Clinical implications. The loss or severe reduction of the hypoxic drive from the carotid bodies is clinically important. Recurrent hypoxic events are common in the perioperative period, especially during the first postoperative nights. This is partly due to a reduced ventilatory drive from analgesic and residual anesthetics and partly to upper airway obstruction. The arousal needed to overcome upper airway obstruction is partly mediated and dependent on effective functioning of the peripheral chemoreceptors at the carotid bodies. In comparison to normal subjects, perioperative patients require much deeper levels of hypoxia to activate the carotid bodies.This may be especially important in patients with a history of nightly upper airway obstructions (e.g., obese patients, obstructive sleep apnea patients, the elderly). Deep hypoxic events may be an important source of postoperative morbidity and mortality.

 

How dose pain affect breathing? Noxious stimulation modulates the ventilatory control system. Pain and surgical stimulation act as respiratory stimulants in the awake, sedated and anesthetized states, causing a chemoreflex-independent tonic drive. In other words, pain is unable to reverse anesthetic-induced impairment of chemoreflex-related responses. However, from a clinical point of view, all that matters is whether a patient maintains an adequate minute ventilation. Since pain increases ventilatory drive it may be able to offset the anesthetic-induced loss of chemoreceptor drive.
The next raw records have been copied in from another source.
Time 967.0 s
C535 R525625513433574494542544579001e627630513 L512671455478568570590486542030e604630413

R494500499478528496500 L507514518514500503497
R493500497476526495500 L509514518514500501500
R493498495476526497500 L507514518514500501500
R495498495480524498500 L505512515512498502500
The respiratory effects of the pharmacological treatment of patients with acute or chronic pain should therefore always be viewed as the balance between the stimulatory effects of pain and the depressant effects of the agents used to treat pain. For example, the removal of pain by regional anesthesia may be dangerous for patients with acute pain, initially treated with opioids. Indeed, there are several reports showing profound and live-threatening respiratory depression when regional anesthesia causes the relief of pain in patients treated with opioids. In other words, patients in pain tolerate larger doses of opioids than those without pain.